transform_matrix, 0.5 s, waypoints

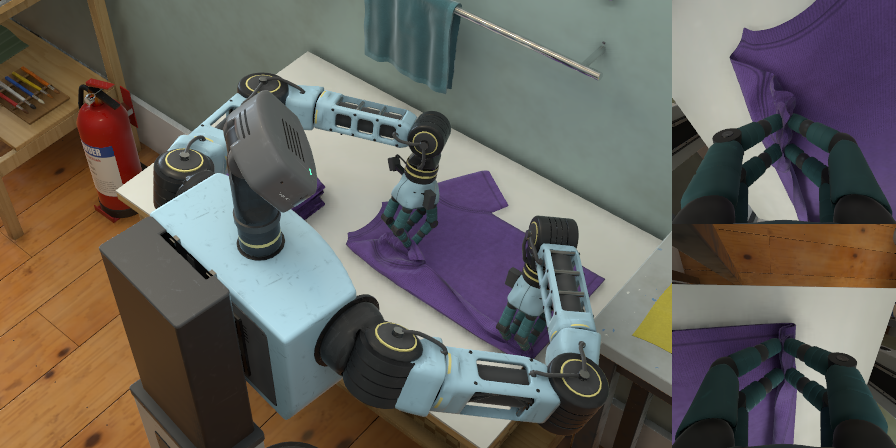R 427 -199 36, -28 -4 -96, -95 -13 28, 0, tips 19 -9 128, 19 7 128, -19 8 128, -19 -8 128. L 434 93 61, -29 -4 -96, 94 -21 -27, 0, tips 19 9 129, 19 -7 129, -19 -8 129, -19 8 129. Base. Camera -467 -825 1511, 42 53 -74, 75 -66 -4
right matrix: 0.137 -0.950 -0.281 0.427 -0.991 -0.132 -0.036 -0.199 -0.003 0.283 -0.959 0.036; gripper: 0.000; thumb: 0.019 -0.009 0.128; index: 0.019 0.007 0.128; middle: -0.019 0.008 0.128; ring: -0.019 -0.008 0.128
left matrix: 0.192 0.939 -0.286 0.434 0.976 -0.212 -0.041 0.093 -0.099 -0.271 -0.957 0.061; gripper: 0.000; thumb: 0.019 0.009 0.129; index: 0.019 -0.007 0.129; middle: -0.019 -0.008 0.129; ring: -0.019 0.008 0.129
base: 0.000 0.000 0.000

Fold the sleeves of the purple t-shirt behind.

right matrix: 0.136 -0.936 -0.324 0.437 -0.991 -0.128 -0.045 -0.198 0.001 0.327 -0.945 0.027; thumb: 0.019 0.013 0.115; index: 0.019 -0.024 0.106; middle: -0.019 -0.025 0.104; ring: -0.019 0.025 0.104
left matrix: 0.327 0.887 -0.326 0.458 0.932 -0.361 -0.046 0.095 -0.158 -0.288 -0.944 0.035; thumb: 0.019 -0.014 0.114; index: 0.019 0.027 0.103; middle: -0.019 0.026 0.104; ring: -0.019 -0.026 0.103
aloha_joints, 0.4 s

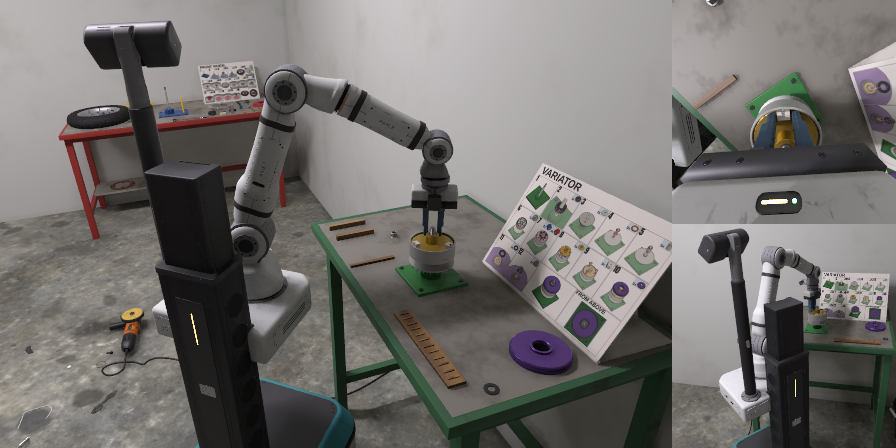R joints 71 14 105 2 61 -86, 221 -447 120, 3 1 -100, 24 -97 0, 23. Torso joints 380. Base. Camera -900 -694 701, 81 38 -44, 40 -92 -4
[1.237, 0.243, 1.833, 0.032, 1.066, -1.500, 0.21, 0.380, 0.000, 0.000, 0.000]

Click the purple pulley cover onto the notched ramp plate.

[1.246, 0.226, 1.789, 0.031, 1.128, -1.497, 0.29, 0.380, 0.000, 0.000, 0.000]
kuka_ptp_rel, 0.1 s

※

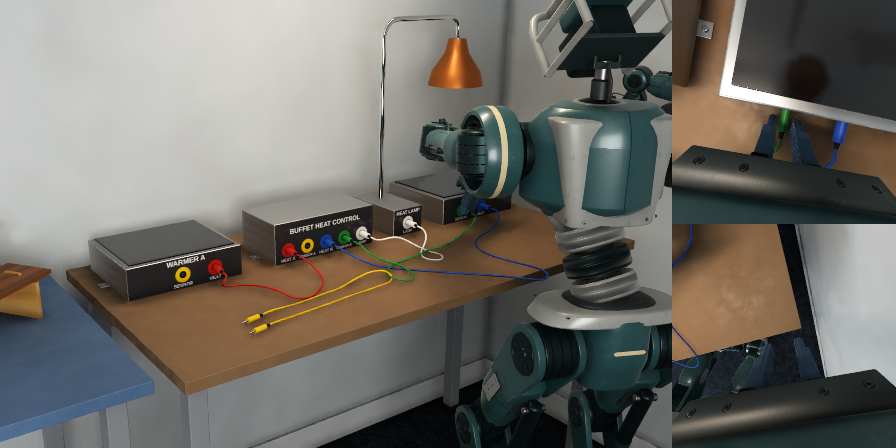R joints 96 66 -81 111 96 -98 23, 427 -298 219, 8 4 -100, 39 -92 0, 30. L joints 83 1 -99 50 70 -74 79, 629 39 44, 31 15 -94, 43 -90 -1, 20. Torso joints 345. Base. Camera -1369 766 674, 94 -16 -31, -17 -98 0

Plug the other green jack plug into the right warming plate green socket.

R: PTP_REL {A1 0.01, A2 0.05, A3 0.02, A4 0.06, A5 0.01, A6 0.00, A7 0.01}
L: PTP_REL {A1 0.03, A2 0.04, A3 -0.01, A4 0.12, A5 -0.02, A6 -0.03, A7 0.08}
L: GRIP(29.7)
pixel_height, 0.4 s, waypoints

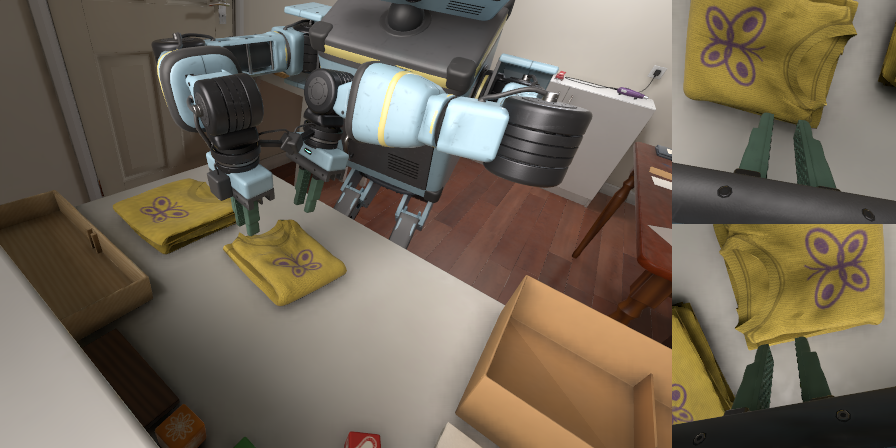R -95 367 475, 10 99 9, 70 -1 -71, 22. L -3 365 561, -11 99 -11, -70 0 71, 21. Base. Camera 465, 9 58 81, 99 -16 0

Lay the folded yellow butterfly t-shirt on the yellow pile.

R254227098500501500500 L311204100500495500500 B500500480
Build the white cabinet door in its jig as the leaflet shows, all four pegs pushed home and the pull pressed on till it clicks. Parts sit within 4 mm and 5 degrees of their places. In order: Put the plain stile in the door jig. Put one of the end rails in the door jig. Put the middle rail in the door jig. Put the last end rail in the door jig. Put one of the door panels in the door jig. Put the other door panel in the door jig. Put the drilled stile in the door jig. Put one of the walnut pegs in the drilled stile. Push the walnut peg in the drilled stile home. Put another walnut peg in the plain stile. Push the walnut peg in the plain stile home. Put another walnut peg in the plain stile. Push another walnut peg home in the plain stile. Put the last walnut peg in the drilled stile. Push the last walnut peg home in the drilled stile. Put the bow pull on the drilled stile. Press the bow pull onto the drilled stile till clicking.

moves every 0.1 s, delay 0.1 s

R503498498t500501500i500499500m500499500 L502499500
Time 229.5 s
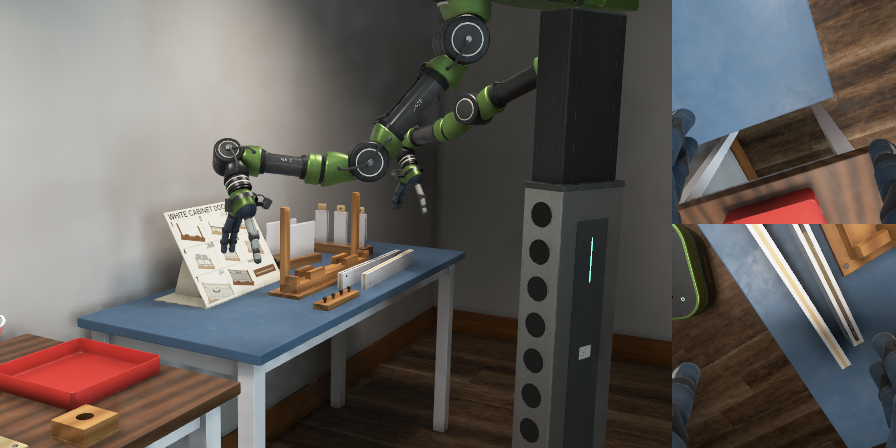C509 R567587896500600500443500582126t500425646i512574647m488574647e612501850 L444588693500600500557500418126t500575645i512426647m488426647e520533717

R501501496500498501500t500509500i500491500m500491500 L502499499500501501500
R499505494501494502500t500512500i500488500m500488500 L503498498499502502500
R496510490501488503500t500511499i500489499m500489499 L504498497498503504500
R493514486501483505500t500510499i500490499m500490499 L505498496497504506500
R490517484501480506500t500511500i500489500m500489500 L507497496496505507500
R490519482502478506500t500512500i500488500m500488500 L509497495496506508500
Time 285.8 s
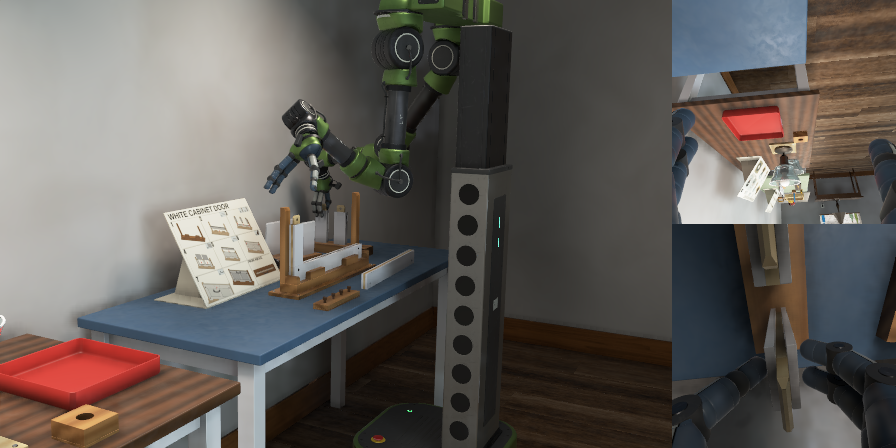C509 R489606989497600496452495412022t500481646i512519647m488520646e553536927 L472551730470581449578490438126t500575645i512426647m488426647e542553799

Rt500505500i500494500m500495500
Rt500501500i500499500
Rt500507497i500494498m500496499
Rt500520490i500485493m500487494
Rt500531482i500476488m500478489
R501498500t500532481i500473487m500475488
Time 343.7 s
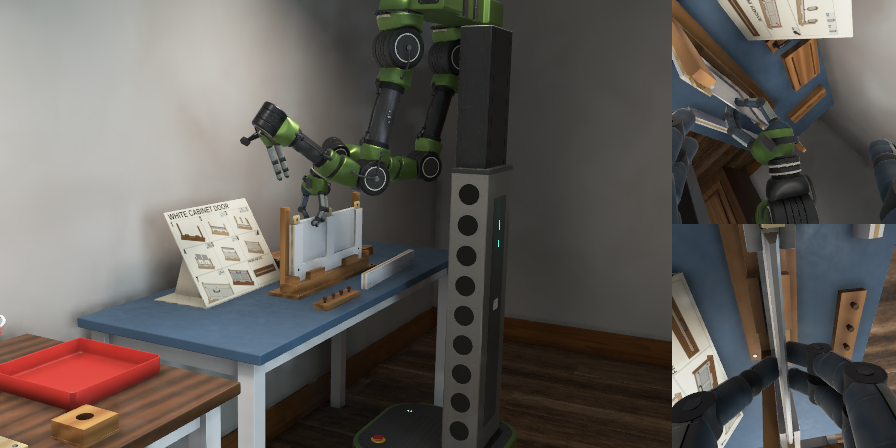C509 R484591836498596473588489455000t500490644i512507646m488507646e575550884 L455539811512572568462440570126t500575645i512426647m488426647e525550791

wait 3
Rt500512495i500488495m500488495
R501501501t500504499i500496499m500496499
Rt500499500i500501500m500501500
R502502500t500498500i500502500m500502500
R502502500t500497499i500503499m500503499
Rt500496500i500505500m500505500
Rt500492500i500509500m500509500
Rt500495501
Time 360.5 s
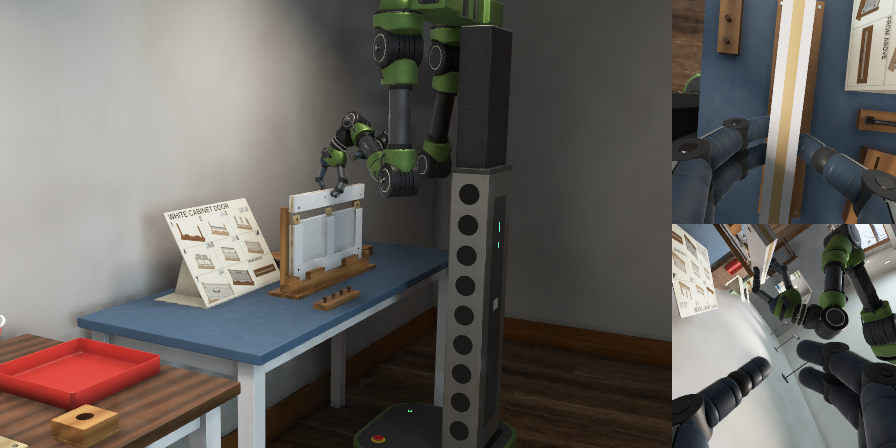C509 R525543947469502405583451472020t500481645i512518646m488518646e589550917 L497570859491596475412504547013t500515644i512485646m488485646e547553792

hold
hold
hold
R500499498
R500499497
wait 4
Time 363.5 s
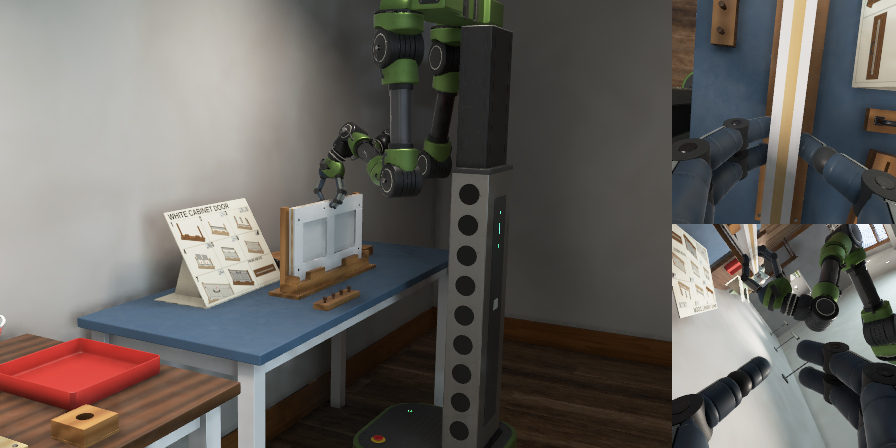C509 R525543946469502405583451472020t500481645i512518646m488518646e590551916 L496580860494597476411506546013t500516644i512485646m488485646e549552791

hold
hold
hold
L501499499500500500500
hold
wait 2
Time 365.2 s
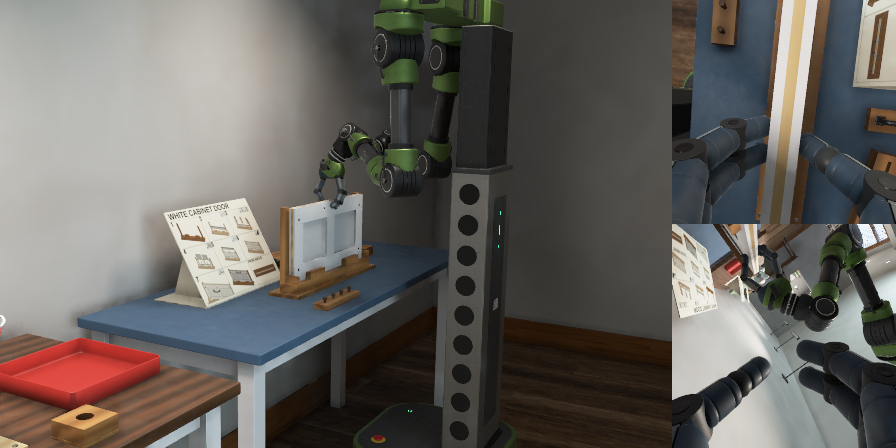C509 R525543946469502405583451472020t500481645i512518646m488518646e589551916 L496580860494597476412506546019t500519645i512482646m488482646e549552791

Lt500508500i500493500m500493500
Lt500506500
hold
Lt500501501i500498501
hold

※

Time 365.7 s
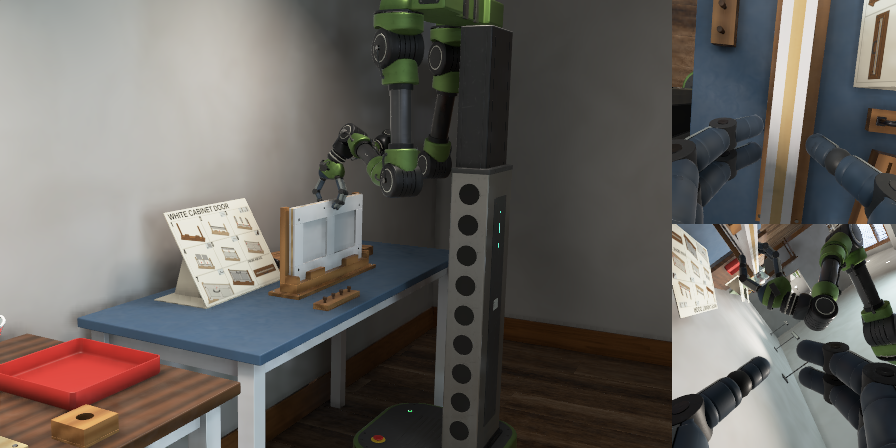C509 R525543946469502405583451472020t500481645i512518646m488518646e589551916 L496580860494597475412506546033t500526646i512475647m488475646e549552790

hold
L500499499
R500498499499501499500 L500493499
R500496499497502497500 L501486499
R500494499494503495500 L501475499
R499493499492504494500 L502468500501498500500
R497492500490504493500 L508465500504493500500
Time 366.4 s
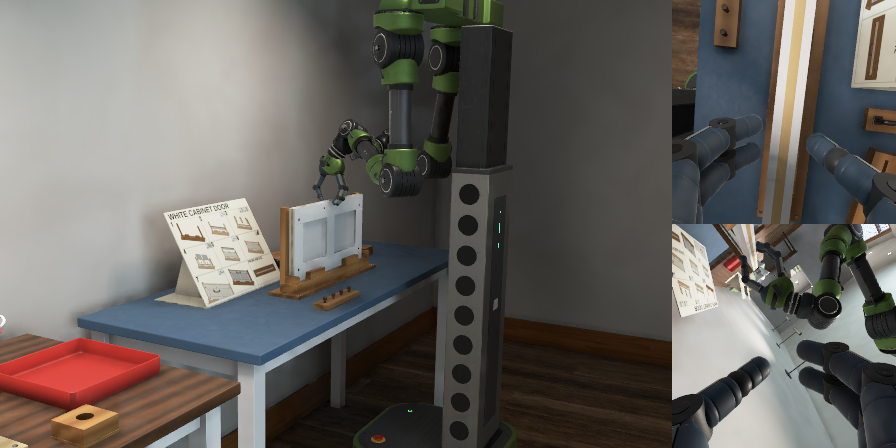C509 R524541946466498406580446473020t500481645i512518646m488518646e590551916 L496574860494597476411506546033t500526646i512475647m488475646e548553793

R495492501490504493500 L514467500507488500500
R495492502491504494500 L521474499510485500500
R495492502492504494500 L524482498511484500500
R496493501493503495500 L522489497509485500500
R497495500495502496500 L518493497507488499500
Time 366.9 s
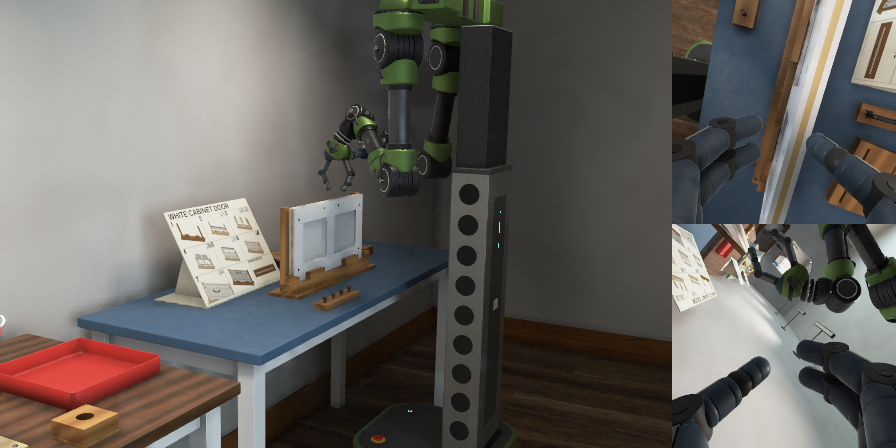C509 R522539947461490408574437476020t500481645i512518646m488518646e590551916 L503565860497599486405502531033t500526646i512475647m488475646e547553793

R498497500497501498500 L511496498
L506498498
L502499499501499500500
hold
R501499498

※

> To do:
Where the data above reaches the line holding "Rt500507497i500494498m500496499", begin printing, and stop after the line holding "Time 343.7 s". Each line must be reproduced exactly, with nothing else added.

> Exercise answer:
Rt500507497i500494498m500496499
Rt500520490i500485493m500487494
Rt500531482i500476488m500478489
R501498500t500532481i500473487m500475488
Time 343.7 s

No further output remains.